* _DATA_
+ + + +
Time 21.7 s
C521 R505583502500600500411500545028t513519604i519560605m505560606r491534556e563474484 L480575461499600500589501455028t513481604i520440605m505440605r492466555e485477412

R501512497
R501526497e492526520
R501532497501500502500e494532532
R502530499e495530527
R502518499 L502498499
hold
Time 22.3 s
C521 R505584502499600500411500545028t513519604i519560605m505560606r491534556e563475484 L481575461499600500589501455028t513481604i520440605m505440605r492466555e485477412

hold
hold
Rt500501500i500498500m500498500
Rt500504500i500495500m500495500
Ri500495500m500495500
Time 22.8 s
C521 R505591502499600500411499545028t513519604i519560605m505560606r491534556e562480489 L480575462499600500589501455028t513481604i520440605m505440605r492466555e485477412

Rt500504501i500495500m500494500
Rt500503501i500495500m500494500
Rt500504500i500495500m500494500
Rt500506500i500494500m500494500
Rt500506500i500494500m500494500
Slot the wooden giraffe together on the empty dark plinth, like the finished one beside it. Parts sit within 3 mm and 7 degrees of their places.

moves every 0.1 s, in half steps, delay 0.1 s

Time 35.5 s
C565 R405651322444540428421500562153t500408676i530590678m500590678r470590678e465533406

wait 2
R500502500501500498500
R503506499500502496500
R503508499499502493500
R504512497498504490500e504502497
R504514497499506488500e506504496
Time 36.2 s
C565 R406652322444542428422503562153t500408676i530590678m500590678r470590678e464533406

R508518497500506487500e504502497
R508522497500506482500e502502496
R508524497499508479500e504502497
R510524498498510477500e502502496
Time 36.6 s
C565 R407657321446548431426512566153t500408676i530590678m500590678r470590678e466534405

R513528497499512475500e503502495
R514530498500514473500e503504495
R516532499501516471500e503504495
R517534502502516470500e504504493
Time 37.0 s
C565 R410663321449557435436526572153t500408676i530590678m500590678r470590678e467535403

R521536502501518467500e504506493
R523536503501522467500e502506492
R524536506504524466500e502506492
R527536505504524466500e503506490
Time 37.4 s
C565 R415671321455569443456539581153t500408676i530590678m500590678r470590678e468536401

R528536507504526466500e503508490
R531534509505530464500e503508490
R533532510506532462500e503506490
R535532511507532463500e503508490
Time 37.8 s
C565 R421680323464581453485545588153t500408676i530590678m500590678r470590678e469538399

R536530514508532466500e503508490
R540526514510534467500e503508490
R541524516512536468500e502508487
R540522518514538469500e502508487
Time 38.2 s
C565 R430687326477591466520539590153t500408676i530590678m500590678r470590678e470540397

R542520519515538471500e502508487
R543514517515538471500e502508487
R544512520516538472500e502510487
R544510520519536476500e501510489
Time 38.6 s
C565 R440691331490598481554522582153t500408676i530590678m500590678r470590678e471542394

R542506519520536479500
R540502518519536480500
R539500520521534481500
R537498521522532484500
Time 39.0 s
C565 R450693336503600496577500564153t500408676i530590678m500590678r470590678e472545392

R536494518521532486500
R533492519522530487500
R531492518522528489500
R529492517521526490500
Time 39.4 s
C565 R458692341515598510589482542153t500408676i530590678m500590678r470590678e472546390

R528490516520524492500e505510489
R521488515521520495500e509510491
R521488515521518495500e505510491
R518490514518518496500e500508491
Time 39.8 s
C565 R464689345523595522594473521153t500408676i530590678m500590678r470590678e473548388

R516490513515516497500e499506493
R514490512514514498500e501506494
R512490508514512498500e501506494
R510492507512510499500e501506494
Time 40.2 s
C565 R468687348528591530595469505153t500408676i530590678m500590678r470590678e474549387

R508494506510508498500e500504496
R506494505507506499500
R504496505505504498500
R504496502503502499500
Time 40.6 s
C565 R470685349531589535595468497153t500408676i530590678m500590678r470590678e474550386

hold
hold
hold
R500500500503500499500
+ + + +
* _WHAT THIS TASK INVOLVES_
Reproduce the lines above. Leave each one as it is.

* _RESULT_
Time 21.7 s
C521 R505583502500600500411500545028t513519604i519560605m505560606r491534556e563474484 L480575461499600500589501455028t513481604i520440605m505440605r492466555e485477412

R501512497
R501526497e492526520
R501532497501500502500e494532532
R502530499e495530527
R502518499 L502498499
hold
Time 22.3 s
C521 R505584502499600500411500545028t513519604i519560605m505560606r491534556e563475484 L481575461499600500589501455028t513481604i520440605m505440605r492466555e485477412

hold
hold
Rt500501500i500498500m500498500
Rt500504500i500495500m500495500
Ri500495500m500495500
Time 22.8 s
C521 R505591502499600500411499545028t513519604i519560605m505560606r491534556e562480489 L480575462499600500589501455028t513481604i520440605m505440605r492466555e485477412

Rt500504501i500495500m500494500
Rt500503501i500495500m500494500
Rt500504500i500495500m500494500
Rt500506500i500494500m500494500
Rt500506500i500494500m500494500
Slot the wooden giraffe together on the empty dark plinth, like the finished one beside it. Parts sit within 3 mm and 7 degrees of their places.

moves every 0.1 s, in half steps, delay 0.1 s

Time 35.5 s
C565 R405651322444540428421500562153t500408676i530590678m500590678r470590678e465533406

wait 2
R500502500501500498500
R503506499500502496500
R503508499499502493500
R504512497498504490500e504502497
R504514497499506488500e506504496
Time 36.2 s
C565 R406652322444542428422503562153t500408676i530590678m500590678r470590678e464533406

R508518497500506487500e504502497
R508522497500506482500e502502496
R508524497499508479500e504502497
R510524498498510477500e502502496
Time 36.6 s
C565 R407657321446548431426512566153t500408676i530590678m500590678r470590678e466534405

R513528497499512475500e503502495
R514530498500514473500e503504495
R516532499501516471500e503504495
R517534502502516470500e504504493
Time 37.0 s
C565 R410663321449557435436526572153t500408676i530590678m500590678r470590678e467535403

R521536502501518467500e504506493
R523536503501522467500e502506492
R524536506504524466500e502506492
R527536505504524466500e503506490
Time 37.4 s
C565 R415671321455569443456539581153t500408676i530590678m500590678r470590678e468536401

R528536507504526466500e503508490
R531534509505530464500e503508490
R533532510506532462500e503506490
R535532511507532463500e503508490
Time 37.8 s
C565 R421680323464581453485545588153t500408676i530590678m500590678r470590678e469538399

R536530514508532466500e503508490
R540526514510534467500e503508490
R541524516512536468500e502508487
R540522518514538469500e502508487
Time 38.2 s
C565 R430687326477591466520539590153t500408676i530590678m500590678r470590678e470540397

R542520519515538471500e502508487
R543514517515538471500e502508487
R544512520516538472500e502510487
R544510520519536476500e501510489
Time 38.6 s
C565 R440691331490598481554522582153t500408676i530590678m500590678r470590678e471542394

R542506519520536479500
R540502518519536480500
R539500520521534481500
R537498521522532484500
Time 39.0 s
C565 R450693336503600496577500564153t500408676i530590678m500590678r470590678e472545392

R536494518521532486500
R533492519522530487500
R531492518522528489500
R529492517521526490500
Time 39.4 s
C565 R458692341515598510589482542153t500408676i530590678m500590678r470590678e472546390

R528490516520524492500e505510489
R521488515521520495500e509510491
R521488515521518495500e505510491
R518490514518518496500e500508491
Time 39.8 s
C565 R464689345523595522594473521153t500408676i530590678m500590678r470590678e473548388

R516490513515516497500e499506493
R514490512514514498500e501506494
R512490508514512498500e501506494
R510492507512510499500e501506494
Time 40.2 s
C565 R468687348528591530595469505153t500408676i530590678m500590678r470590678e474549387

R508494506510508498500e500504496
R506494505507506499500
R504496505505504498500
R504496502503502499500
Time 40.6 s
C565 R470685349531589535595468497153t500408676i530590678m500590678r470590678e474550386

hold
hold
hold
R500500500503500499500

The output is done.